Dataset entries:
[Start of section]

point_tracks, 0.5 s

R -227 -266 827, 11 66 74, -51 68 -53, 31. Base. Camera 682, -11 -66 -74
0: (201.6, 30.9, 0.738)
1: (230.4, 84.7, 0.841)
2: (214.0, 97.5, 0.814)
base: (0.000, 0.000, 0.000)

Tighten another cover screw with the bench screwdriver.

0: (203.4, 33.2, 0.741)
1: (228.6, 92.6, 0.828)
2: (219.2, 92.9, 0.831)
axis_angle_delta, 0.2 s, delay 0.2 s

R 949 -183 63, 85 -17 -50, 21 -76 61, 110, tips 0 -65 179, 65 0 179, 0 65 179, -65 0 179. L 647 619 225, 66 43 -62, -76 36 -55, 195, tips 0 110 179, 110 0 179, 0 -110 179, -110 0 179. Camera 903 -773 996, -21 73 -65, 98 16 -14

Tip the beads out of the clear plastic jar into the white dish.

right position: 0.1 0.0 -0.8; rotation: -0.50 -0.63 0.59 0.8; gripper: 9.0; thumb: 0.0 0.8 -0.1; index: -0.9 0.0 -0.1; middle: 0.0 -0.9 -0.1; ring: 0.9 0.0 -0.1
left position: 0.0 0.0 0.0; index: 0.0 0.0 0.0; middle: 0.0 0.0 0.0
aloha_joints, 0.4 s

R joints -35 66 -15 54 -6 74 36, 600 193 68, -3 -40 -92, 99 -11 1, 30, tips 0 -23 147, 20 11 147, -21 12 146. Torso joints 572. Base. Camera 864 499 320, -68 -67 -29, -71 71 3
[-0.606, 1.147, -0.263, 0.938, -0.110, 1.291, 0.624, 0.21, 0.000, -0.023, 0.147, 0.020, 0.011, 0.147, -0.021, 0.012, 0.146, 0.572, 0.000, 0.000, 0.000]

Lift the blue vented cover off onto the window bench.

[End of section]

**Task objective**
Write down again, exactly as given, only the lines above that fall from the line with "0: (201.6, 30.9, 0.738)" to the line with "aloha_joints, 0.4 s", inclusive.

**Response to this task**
0: (201.6, 30.9, 0.738)
1: (230.4, 84.7, 0.841)
2: (214.0, 97.5, 0.814)
base: (0.000, 0.000, 0.000)

Tighten another cover screw with the bench screwdriver.

0: (203.4, 33.2, 0.741)
1: (228.6, 92.6, 0.828)
2: (219.2, 92.9, 0.831)
axis_angle_delta, 0.2 s, delay 0.2 s

R 949 -183 63, 85 -17 -50, 21 -76 61, 110, tips 0 -65 179, 65 0 179, 0 65 179, -65 0 179. L 647 619 225, 66 43 -62, -76 36 -55, 195, tips 0 110 179, 110 0 179, 0 -110 179, -110 0 179. Camera 903 -773 996, -21 73 -65, 98 16 -14

Tip the beads out of the clear plastic jar into the white dish.

right position: 0.1 0.0 -0.8; rotation: -0.50 -0.63 0.59 0.8; gripper: 9.0; thumb: 0.0 0.8 -0.1; index: -0.9 0.0 -0.1; middle: 0.0 -0.9 -0.1; ring: 0.9 0.0 -0.1
left position: 0.0 0.0 0.0; index: 0.0 0.0 0.0; middle: 0.0 0.0 0.0
aloha_joints, 0.4 s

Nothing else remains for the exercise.